= Norman C. Melvin III =

Botanist and plant ecologist

Norman C. Melvin III (born July 11, 1950) is a botanist and plant ecologist.

==Education and career==
In South Carolina, Melvin graduated in 1973 from Presbyterian College with B.S. in biology and in 1976 from Clemson University with M.S. in botany. In 1980 he received his Ph.D. in botany from Ohio's Miami University. From 1980 to 1990 he was an associate professor of biology and chair of the biology department at St. Andrews Presbyterian College in North Carolina. From 1990 to 1995 he was employed in Laurel, Maryland as a State Plant Ecologist by the USDA's Natural Resource Conservation Service (NRCS). From 1995 to 2004 he was a botanist/plant ecologist at the NCRS Wetland Science Institute (which the NRCS created in 1994). While he worked at the Wetland Science Institute, he was also an adjunct professor at both the University of Maryland, College Park and Johns Hopkins University in Baltimore. In 2004 the NCRS underwent reorganization and replaced the Wetland Science Institute by the Wetland Technology Development Team (located in Fort Worth, Texas). In 2004 Melvin was appointed the Leader of the Wetland Technology Development Team and held the appointment until he retired in March 2018. As Team Leader, he served as the national representative of the NCRS on issues related to the botany and ecology of wetlands.
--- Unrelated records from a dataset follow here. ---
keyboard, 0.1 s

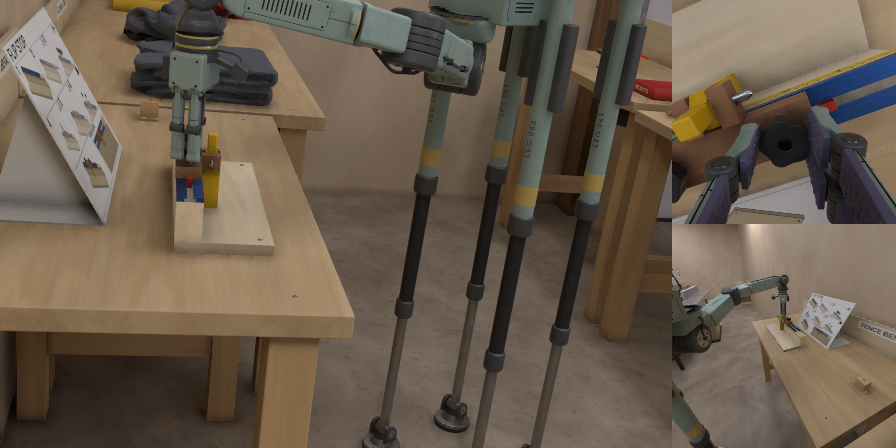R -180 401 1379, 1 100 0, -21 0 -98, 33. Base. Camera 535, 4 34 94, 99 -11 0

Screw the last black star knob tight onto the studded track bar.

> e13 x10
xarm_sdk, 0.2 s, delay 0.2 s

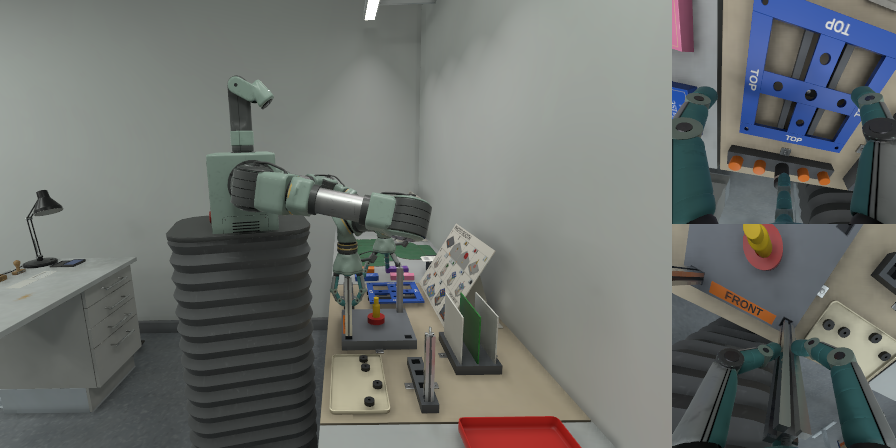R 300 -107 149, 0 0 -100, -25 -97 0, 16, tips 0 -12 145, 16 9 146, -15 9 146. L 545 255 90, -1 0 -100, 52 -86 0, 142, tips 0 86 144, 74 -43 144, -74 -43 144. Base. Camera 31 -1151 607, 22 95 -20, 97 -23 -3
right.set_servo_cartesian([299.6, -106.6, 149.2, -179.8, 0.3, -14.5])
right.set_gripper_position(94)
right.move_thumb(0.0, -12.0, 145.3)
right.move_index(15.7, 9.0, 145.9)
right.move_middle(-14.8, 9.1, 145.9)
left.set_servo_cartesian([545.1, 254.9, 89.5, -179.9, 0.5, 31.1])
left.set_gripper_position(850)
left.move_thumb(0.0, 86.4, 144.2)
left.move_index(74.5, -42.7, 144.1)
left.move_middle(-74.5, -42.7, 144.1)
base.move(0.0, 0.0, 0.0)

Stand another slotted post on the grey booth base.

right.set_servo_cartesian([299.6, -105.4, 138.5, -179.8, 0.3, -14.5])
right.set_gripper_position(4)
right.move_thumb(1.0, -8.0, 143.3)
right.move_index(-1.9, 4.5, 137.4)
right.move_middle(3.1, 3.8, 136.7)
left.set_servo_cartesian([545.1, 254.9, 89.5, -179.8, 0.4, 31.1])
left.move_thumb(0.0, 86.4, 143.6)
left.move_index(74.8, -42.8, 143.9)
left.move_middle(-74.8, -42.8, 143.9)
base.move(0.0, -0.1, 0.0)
He is a member of the Society of Wetland Scientists, Association of Southeastern Biologists, and the Southern Appalachian Botanical Society and has presented papers at society meetings and symposia, authored publications in professional journals, and written technical articles for the NRCS.

==Selected publications==
- Melvin Iii, Norman C. (1977). "The New Combination Leucothoë walteri '(Willd.) Melvin'"
- Lichvar, Robert W. (2012). "National wetland plant list indicator rating definitions"
- Judd, Walter S. (2012). "Taxonomic revision of Eubotrys (Ericaceae, Gaultherieae)"
- Judd, Walter S. (2013). "A taxonomic revision of Leucothoë (Ericaceae; Tribe Gaultherieae)"
- Lichvar, R. W. (2016). "The national wetland plant list: 2016 wetland ratings"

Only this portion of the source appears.